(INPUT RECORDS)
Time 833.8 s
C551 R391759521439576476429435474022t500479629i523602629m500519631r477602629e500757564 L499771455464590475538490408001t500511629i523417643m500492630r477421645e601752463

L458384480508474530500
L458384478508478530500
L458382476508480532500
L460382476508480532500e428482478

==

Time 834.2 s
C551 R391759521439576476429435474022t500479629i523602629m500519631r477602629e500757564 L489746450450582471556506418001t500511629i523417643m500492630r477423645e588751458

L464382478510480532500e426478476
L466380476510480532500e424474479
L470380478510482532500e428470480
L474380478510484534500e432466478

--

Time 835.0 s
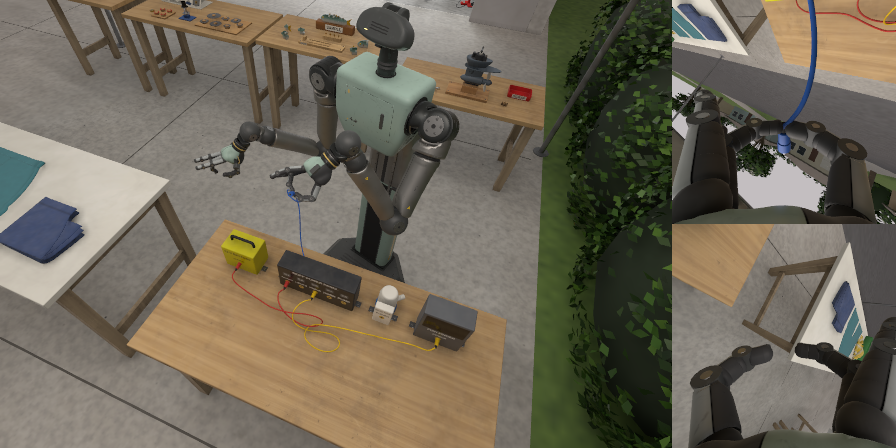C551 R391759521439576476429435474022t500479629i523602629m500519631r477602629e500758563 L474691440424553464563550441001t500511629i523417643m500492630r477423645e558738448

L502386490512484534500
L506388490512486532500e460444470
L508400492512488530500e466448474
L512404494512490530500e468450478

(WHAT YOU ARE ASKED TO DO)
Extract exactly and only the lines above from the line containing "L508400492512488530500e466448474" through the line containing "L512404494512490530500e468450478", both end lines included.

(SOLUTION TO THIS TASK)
L508400492512488530500e466448474
L512404494512490530500e468450478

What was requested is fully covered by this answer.